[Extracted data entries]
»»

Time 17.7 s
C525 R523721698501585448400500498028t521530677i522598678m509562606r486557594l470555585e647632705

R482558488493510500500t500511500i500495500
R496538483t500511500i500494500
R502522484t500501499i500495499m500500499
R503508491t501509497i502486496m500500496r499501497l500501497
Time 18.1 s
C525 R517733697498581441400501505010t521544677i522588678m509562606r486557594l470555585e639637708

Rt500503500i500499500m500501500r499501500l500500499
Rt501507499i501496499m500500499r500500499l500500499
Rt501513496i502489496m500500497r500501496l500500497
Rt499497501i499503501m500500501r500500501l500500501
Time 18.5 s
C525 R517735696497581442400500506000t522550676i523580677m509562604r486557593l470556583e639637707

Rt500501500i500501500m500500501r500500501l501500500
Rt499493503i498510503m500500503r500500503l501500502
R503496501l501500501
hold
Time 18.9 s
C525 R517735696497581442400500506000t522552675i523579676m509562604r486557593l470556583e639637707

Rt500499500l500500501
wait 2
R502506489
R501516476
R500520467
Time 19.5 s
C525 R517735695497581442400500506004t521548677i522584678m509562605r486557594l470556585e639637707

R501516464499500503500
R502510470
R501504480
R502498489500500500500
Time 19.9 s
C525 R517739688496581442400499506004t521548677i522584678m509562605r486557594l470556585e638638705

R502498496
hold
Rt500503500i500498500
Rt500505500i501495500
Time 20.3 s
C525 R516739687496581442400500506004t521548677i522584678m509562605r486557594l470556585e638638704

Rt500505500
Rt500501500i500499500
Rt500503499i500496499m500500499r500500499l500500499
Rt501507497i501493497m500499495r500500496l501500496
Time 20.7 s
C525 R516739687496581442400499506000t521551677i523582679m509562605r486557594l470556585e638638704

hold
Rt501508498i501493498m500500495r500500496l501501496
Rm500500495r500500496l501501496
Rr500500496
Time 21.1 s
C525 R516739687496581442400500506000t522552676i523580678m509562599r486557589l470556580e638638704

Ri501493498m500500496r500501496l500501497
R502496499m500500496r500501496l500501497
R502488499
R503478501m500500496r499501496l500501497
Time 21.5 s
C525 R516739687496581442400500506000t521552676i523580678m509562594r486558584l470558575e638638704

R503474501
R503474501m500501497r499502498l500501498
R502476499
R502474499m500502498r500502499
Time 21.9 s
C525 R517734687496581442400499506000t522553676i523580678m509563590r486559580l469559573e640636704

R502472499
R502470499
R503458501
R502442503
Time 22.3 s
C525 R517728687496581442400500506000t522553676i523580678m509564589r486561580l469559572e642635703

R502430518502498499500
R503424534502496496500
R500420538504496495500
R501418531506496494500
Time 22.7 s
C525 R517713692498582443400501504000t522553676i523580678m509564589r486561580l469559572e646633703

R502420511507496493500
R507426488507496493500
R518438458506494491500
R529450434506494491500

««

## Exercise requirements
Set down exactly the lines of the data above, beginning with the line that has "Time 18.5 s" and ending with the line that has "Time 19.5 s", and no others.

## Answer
Time 18.5 s
C525 R517735696497581442400500506000t522550676i523580677m509562604r486557593l470556583e639637707

Rt500501500i500501500m500500501r500500501l501500500
Rt499493503i498510503m500500503r500500503l501500502
R503496501l501500501
hold
Time 18.9 s
C525 R517735696497581442400500506000t522552675i523579676m509562604r486557593l470556583e639637707

Rt500499500l500500501
wait 2
R502506489
R501516476
R500520467
Time 19.5 s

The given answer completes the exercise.